Blog do Sonho Eterno

Archive for the ‘Dicas de Passeios’ Category

Praça da Fonte Varginha/MG

Geralmente cidadezinhas de interior não tem tantas opções de entretenimento como em grandes cidades, no entanto, uma das minhas atividades preteridas quando viajo pelo interior de nosso país é namorar em pracinhas. Vocês já repararam como as praças nessas cidadezinhas são cheias de adolescentes e mais aos cantinhos de casal de namoradinhos? Aqui em São Paulo não temos esse privilégio de poder ficar a toa em praças publicas, principalmente de noite, no interior, onde as ruas são mais sossegada isso é possível. É uma delicia dar uma voltinha de mão dada com o nosso amor nesses locais. Observar o movimento, a lua (já repararam como os apaixonados amam falar de lua?), tomar sorvete e dar beijinhos gelados. Eu simplesmente amo, quando bater o tédio naqueles dias calorentos de verão, experimente!

 

 

Fazia um tempão que queria levar o Juninho, meu namorado mineiro, para fazer um dos passeios mais paulistanos que tem, um piquenique no parque. A priori almejava levá-lo ao Jardim Botânico de São Paulo, mas os outros convidados (mãe, pai, Lais e Fernanda) acharam melhor irmos a um local mais próximo de casa, então fomos ao Parque Vila Lobos mesmo.

Levei toda a minha tralha. Minha toalha xadrezinha nova, copos e pratos de metal, são mais práticos para carregar, como não quebram não exigem um embalar de uma forma especial. Fiz torta de pão de forma lacto-vegetariana, que geralmente é um sucesso e realmente todo mundo elogiou, meus tradicionais pãezinhos de queijo sem ovos, bolo Nega Maluca também sem ovos e bolacha goiabinha sem ovos. Afinal de contas, a gente que é criativo consegue comer praticamente de tudo sem causar sofrimento animal. A Fernanda levou brigadeiros caseiros, que são muito mais gostosos. Minha mãe é do tipo “vamos comprar alguma coisa e levar”, mas a comida feita pela gente é muito mais gostosa por causa do amor. Eu acredito completamente na energia que transmitimos para nossos alimentos.

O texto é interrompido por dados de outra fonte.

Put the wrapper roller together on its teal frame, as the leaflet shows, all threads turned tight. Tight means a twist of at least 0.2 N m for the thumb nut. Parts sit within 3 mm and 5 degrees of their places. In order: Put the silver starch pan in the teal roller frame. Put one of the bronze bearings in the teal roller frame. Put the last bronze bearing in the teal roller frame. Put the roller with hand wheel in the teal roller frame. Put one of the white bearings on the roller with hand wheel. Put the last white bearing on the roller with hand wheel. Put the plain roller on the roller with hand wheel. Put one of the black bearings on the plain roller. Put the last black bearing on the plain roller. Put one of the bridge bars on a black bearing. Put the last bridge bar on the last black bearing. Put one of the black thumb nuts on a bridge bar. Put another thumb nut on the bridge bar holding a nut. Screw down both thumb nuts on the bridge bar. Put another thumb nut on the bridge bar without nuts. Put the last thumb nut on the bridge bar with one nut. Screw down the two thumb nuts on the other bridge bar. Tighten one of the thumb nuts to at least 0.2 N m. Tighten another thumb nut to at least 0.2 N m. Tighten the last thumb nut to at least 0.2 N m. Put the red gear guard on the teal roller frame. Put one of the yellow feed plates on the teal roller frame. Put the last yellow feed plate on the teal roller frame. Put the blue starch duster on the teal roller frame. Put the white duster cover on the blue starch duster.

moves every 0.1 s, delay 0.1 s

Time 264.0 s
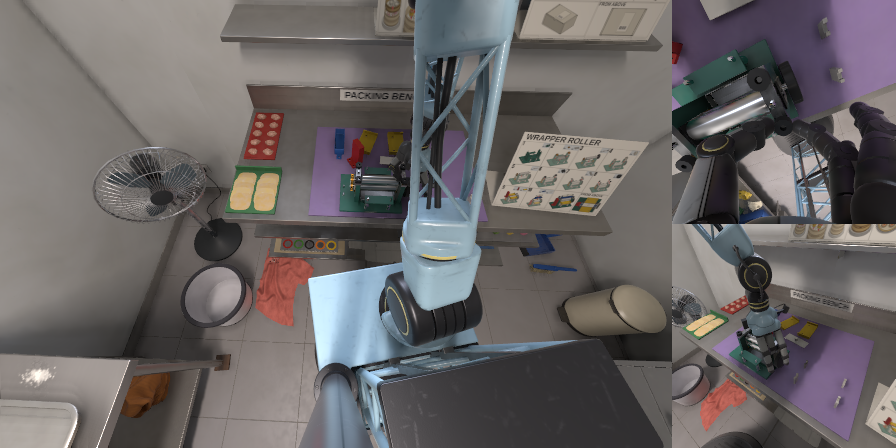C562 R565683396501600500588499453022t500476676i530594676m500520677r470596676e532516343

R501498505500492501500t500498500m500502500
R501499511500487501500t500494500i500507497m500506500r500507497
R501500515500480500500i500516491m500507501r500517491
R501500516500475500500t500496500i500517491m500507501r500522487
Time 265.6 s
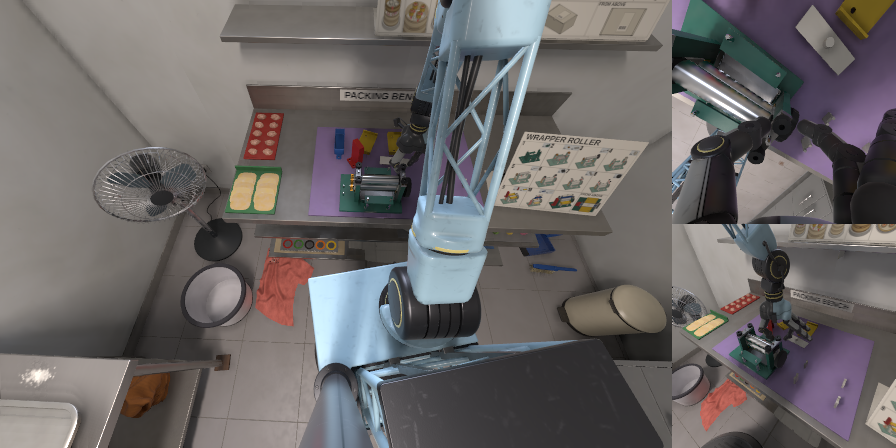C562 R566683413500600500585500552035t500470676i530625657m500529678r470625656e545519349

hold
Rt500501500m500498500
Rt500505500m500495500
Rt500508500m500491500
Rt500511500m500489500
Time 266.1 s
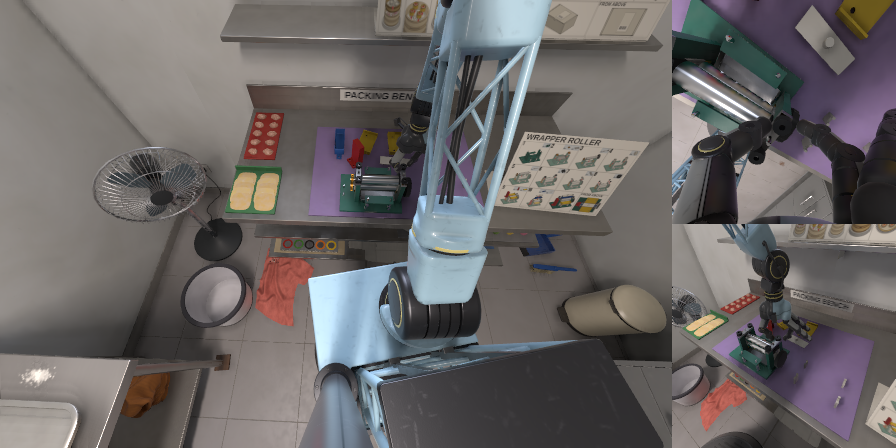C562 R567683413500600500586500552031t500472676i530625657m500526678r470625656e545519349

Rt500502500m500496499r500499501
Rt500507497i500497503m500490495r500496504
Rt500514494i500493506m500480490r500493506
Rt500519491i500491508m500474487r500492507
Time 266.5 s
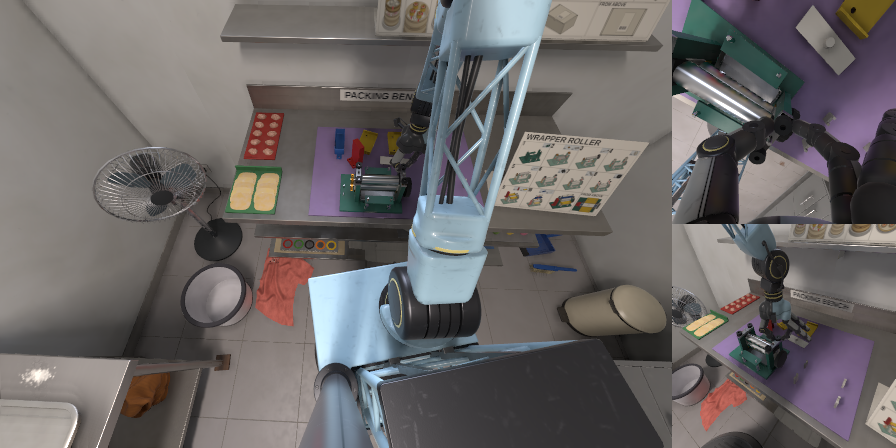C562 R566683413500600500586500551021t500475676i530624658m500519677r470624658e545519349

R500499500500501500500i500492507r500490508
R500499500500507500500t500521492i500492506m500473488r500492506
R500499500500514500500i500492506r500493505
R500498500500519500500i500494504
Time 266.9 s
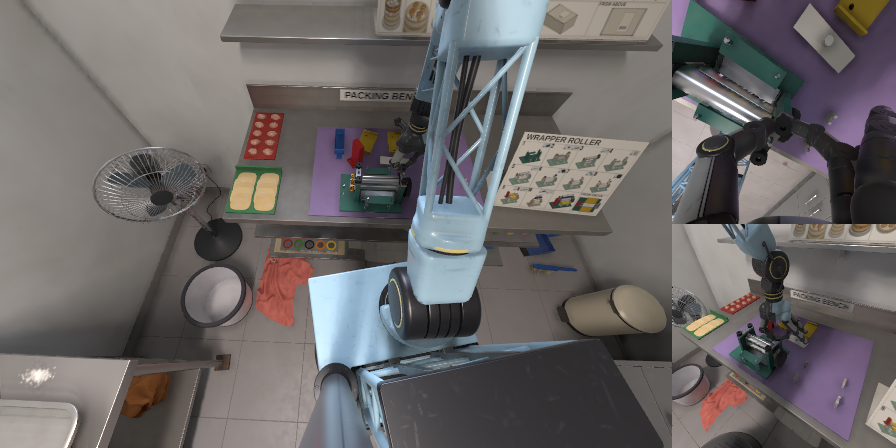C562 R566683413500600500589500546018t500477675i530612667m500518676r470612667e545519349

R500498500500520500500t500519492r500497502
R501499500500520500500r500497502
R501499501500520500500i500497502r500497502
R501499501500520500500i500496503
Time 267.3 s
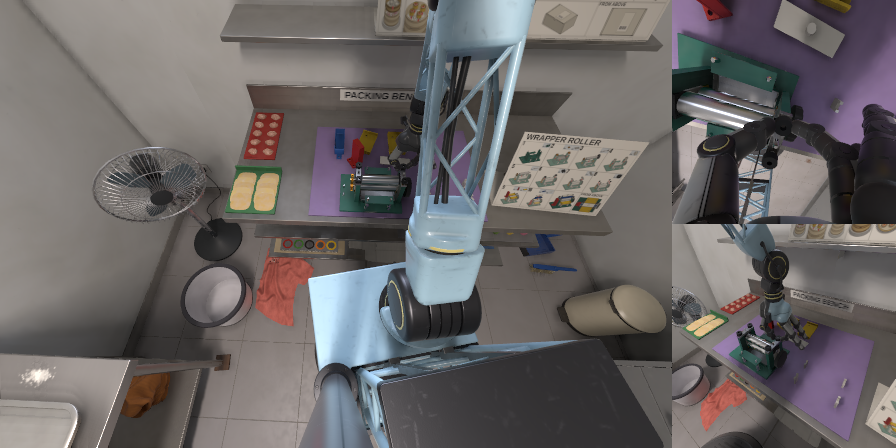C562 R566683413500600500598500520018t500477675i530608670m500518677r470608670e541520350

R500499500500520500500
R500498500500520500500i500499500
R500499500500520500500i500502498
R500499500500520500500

A Lais levou as bebidinhas.

Coloquei a toalha numa das mesinhas que tem no parque. A intenção inicial era a toalha no chão, mas como ali permitem entrada de cãezinhos, fiquei preocupada de colocar nossos alimentos no xixi. Todo mundo saboreou nossos quitutes, depois terminamos o programa com um belo passeio no parque. E no caso meu e do Junior, demos uma voltinha rápida de bicileda dupla. Foi meu debute nesse tipo de equipamento, e confesso que achei meio atrapalhado. Como eu e meu namorado somos altos, ele ficou com dor nas costas e eu com dor nos joelhos já que a bike não permite muitos ajustes.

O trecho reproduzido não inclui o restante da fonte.